Like the old guide we as consultants are asked to give advice every day. Some of it will be technical advice, some perhaps on process and some perhaps on people. Junior consultants tend to offer advice freely and in some cases even when it’s not solicited by their client. They also tend to forget the impact that advice might have and not fully understand how the client may act on that advice. I have worked with clients that take my advice as one of many inputs, jointly process the inputs and come to a decision. I have also worked with clients that take my advice and implement it exactly as given, immediately and without any other input or processing. It is critical to know what your client may do with your advice.

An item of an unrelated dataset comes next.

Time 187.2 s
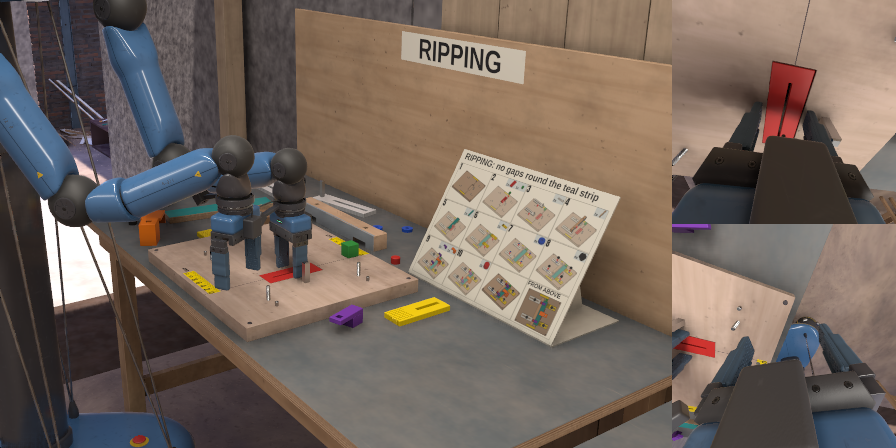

I was working for a major insurance company in New York City that had engaged my company to assess the viability of an outsourcing proposal from an off-shore firm. We completed the analysis and had determined that overall, the proposal was solid. We identified the risk areas, recommended contingency plans but for the most part agreed that it was viable. We presented our findings and then we spent two days with the CIO discussing the best way to have an effective transition from in-house to outsource. We recommended that the minimum transition (overlap) period would be 4 months and that the outsourcer would agree to hire/transfer about 70 of the company’s key resources. The CIO posed a “what-if” question. “If I froze all changes to the system and suppose hypothetically that we were not able to encourage our people to stay during the transition period, how long would it be before the outsourcer could bring back day-to-day operations?”. The systems in question had been in operations for many years, the operations processes were impeccably documented due to the high turnover rate experienced in NYC for IT operations resources, so realistically I thought that they could bring up steady-state operations in likely 1-2 weeks. I said so to the CIO. The following month he terminated all 800 IT employees in a single day, keeping none for transition. I was shocked. They were down for 48 hours and made their first application change 60 days later when the new development team was on-line. He saved $15 million in payroll costs for that transition period by taking the high risk approach. It may have been my advice that allowed him to choose that path. I had no idea he was even considering something that risky, but I now knew that he had posed the hypothetical question and sought advice to validate a scenario that he had not been not sharing with us.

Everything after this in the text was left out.